When you give up, it’s not yourself you hurt the worst. It’s everybody who cares about you.
The people who love you and look up to you are your power, not the money.
Like Oscar Wilde said, the poor in America don’t think of themselves as a repressed lower class, but as temporarily embarrassed millionaires.
“The most powerful corporations and banks hire the most expensive lobbyists, who buy the votes of the most powerful politicians. Capitalism is a free exchange between two entities without the use of force. That’s not what we have anymore. The word for what we have is oligarchy. It means that we are ruled by a few powerful people. Our system is rigged, and the people who benefit are the richest corporations. The White House and Congress are our symbols of freedom and leadership, but that’s all they are: symbols. The richest corporations lead us.

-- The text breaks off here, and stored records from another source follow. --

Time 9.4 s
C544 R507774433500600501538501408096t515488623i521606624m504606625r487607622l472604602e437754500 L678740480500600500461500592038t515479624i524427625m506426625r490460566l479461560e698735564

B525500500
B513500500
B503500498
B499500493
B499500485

We’re taught from an early age by advertising agencies that we’re only as good as the wealth we have. It isn’t true. We’re not their slaves. We’re people. We’re not numbers on a spreadsheet. We aren’t disposable if we don’t make enough. This is our country, not theirs.
Plato wrote that the gods were jealous of man’s powers after the days of creation, that we had four arms and four legs and two heads, and were full of love and intelligence and grit, so they split us in half and threw our halves all around the earth. The point of life, then, is to find your other half and become whole again. The tragedy of life is if you find them and don’t hold on.”